Was den von Dir zitierten Traum angeht: Mir kommt es so vor, als würde die betreffende Person von Schicht zu Schicht vordringen, von der äußersten (Staub) zur mittleren (Puppenhaut) und von dort zur innersten (Windel). Zum Schluß ist der (Windel-)Inhalt zu erkennen. Möglicherweise ist das so zu verstehen, daß die Aufmerksamkeit vorübergehend von den äußeren Tatsachen abgezogen wird, um sie schließlich auf den Wesenskern zu lenken. Das derart zum Vorschein Gebrachte könnte etwas bis dahin Unbewußtes sein, z.B. vergessene Erlebnisse und damit verbundene Emotionen. Erinnerungen sind ja in gewisser Hinsicht Wiederholungen, die wiederum mit der Zahl zwei assoziiert werden (verdoppelte Puppe aus der Kindheit). Ein solches Wiederaufleben der Vergangenheit könnte einen vitalisierenden Effekt haben (Verwandlung in ein echtes Baby ). Mit der Erinnerung erhält man nämlich etwas zurück, das man verloren hatte, etwas, woran sich Libido geknüpft haben könnte.
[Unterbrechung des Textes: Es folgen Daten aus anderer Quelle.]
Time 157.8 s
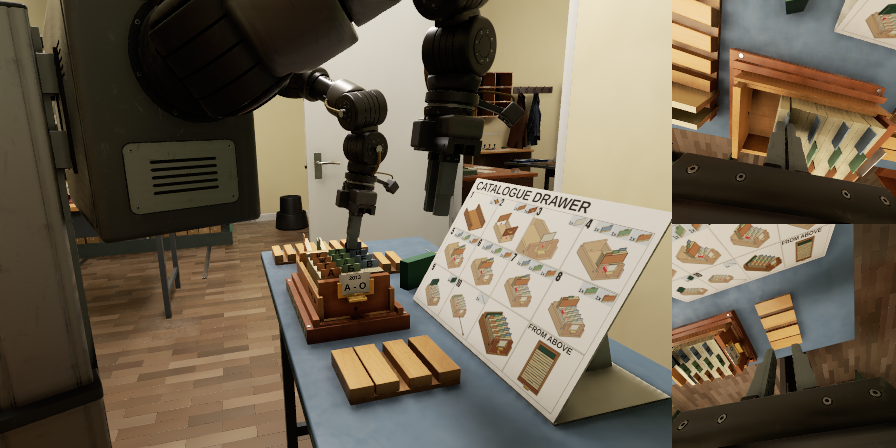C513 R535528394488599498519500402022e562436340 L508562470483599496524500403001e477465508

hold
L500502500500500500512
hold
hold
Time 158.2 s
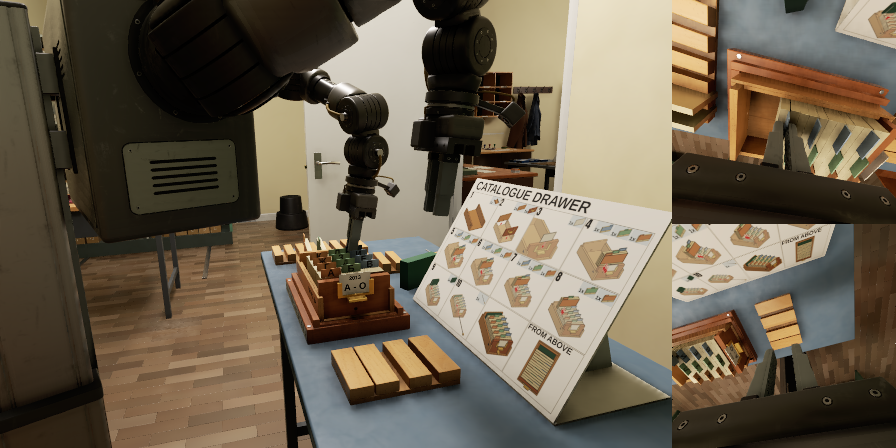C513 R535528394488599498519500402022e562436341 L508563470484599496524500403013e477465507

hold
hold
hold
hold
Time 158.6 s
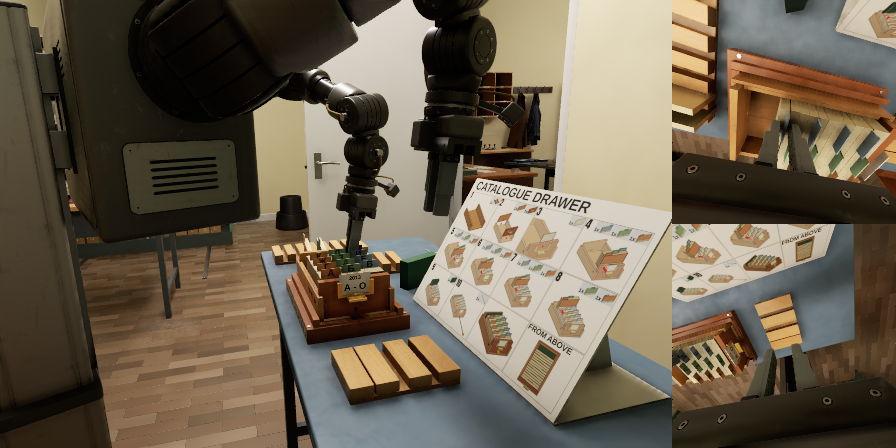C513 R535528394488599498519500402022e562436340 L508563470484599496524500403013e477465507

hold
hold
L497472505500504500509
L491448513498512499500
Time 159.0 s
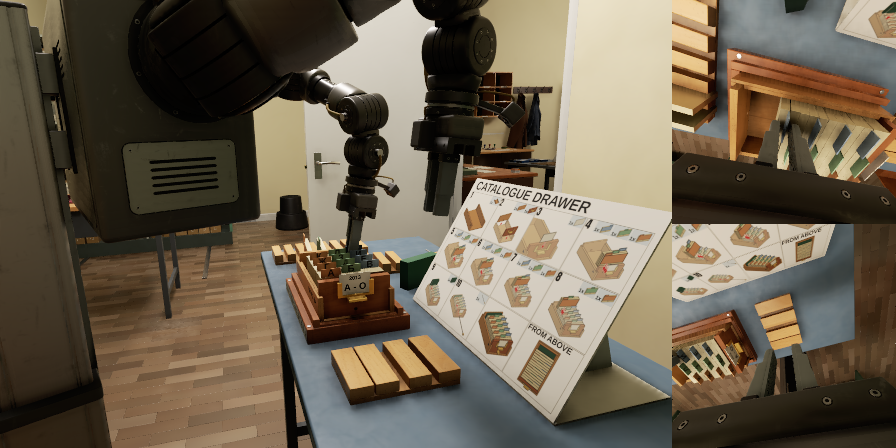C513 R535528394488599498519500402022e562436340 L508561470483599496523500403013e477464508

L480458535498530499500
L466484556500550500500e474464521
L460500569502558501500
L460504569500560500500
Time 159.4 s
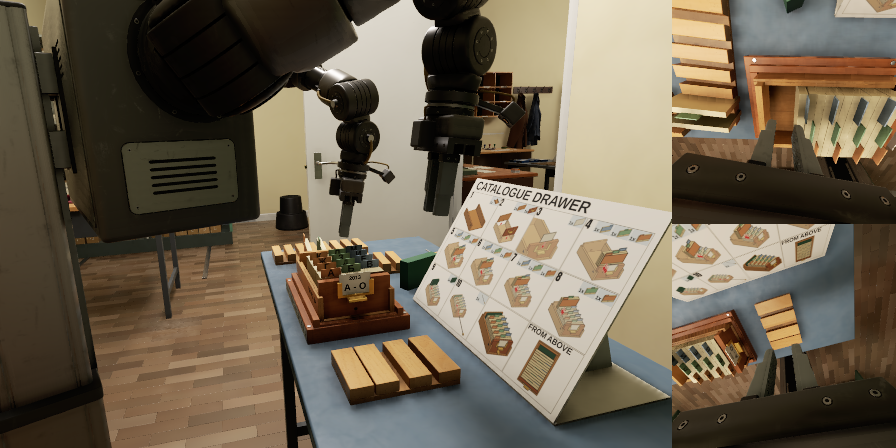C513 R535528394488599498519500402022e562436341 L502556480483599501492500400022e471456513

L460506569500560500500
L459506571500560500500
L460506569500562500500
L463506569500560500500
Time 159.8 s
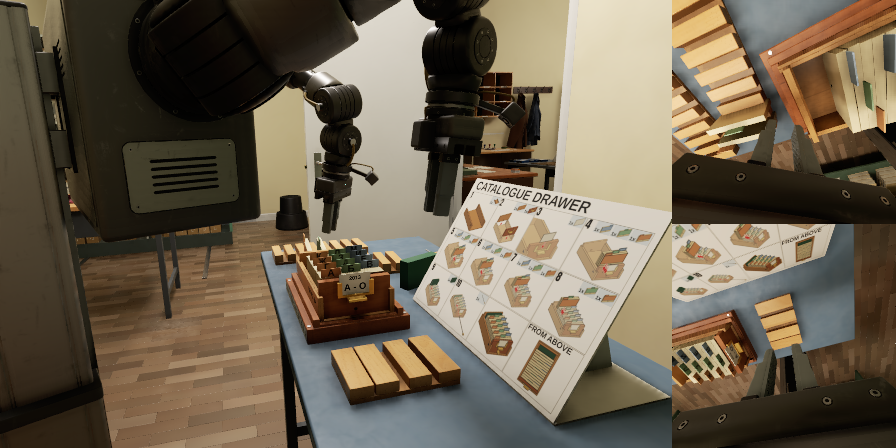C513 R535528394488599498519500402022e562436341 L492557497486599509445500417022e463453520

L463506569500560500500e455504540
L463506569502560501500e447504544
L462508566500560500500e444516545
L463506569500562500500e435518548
Für wichtig halte ich die selbstkritische Bewertung („verschissen" = vernachlässigt), denn darin liegt eine neue Erkenntnis, die über „bloßes“ Rekapitulieren hinausgeht. Dieses vorher nicht dagewesene Bewußtsein dürfte konkrete Auswirkungen auf das praktische Leben haben.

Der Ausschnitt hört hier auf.